Vendors frequently cite inflated automation figures that count partial automation as STP. A process with automated intake but manual adjudication isn't straight-through processing - it's partial automation. STP counts only claims that truly complete end-to-end without human intervention.
The formula: STP Rate = (Claims Processed Without Human Intervention / Total Claims Processed) x 100
Define boundaries precisely: Are you measuring FNOL-to-assignment, FNOL-to-adjudication, or FNOL-to-payout?
Data quality is the biggest lever: Most STP failures happen because intake data is incomplete or incorrect
Segment by claim type: Glass claims can hit high STP; complex liability rarely will
Pair with accuracy metrics: STP gains that come with accuracy losses aren't gains
Last updated: April 2026
Straight-through processing rate (STP rate) measures the percentage of claims or transactions that complete from submission to resolution without any human intervention. It answers a fundamental question for insurtech operations: how much of your workload actually flows through without touching a human?
Lorikeet is an AI customer support platform that helps insurers achieve higher STP rates through intelligent claims intake, automated triage, and guided documentation capture.
How to Calculate It
The core formula:
STP Rate = (Claims Processed Without Human Intervention / Total Claims Processed) x 100
Numerator: Claims that complete the entire defined process - from submission through resolution or payment - without any human review, manual data entry, or adjuster decision.
Denominator: All claims processed during the measurement period.
Critical boundary decisions:
Process scope: FNOL-to-assignment, FNOL-to-adjudication, or FNOL-to-payout?
What counts as intervention: Does a supervisor spot-check count? A fraud flag that returns to automation?
Claim types included: Simple auto glass vs. complex liability produce different rates
Data Collection and Measurement
STP rate requires event-level data from your claims management system showing:
Claim submission timestamp
Each processing step and whether it was automated or manual
Any human touchpoints (reviews, edits, escalations)
Final resolution timestamp and method
Segment by: Line of business, claim complexity, channel, customer segment, and fraud risk. Aggregate STP rates hide actionable variation.
Want to improve STP rates with AI-powered intake? See how Lorikeet captures complete documentation at FNOL.
Worked Example
An auto insurer measures STP for comprehensive claims:
Data:
Total claims submitted: 4,200
Claims requiring manual data correction: 840 (20%)

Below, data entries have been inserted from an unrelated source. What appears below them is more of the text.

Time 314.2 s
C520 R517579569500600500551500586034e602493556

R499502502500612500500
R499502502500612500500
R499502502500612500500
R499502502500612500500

Claims requiring adjuster review: 1,260 (30%)
Claims flagged for SIU: 168 (4%)
Claims requiring supervisor approval: 336 (8%)
Claims with no human touchpoint: 1,596 (38%)
STP Rate: 1,596 / 4,200 = 38%
Key insight: Data quality failures (20%) are the largest addressable category. Implementing required field validation and guided photo capture could target a 15-point improvement.
Common Pitfalls
Measuring partial automation as STP. A claim that completes FNOL automatically but requires manual adjudication is not an STP claim.
Fix: Define STP as end-to-end touchless processing. Measure stage-specific automation separately.
Ignoring the denominator problem. If you exclude "complex" claims, your STP rate looks better but becomes meaningless.
Fix: Report against all claims, then segment by complexity tier.
Conflating STP with automation rate. A claim can go through 90% automated steps and still fail STP if 10% requires a human.
Fix: Track both metrics separately.
Optimizing STP at the expense of accuracy. Pushing claims through automation faster increases errors.
Fix: Pair STP with payment accuracy, fraud detection rate, and loss ratio.
Lorikeet's Take
At Lorikeet, we've learned that data quality at FNOL is the biggest lever for STP improvement. Most claims exit STP because intake data is incomplete - missing photos, unclear damage descriptions, incomplete vehicle information. Guided intake with required fields and quality checks prevents manual follow-up.
We've also seen that the journey from initial automation to optimized STP typically takes 12-24 months of iteration. Every claim that exits STP is a learning opportunity - categorize why, identify patterns, and automate the most common exception types.
Finally, STP potential varies dramatically by claim type. Personal auto glass can achieve high STP; complex commercial liability rarely will. Set differentiated targets rather than uniform goals.
Key Takeaways
STP measures claims that complete entirely without human intervention - not partial automation.
Define boundaries precisely: process stages, intervention definition, claim types in scope.
Segment by claim type, complexity, and channel. Aggregate rates hide actionable variation.
Data quality at FNOL is the biggest lever. Most failures happen due to incomplete intake.
Pair STP with accuracy metrics. Fast and wrong is worse than slower and right.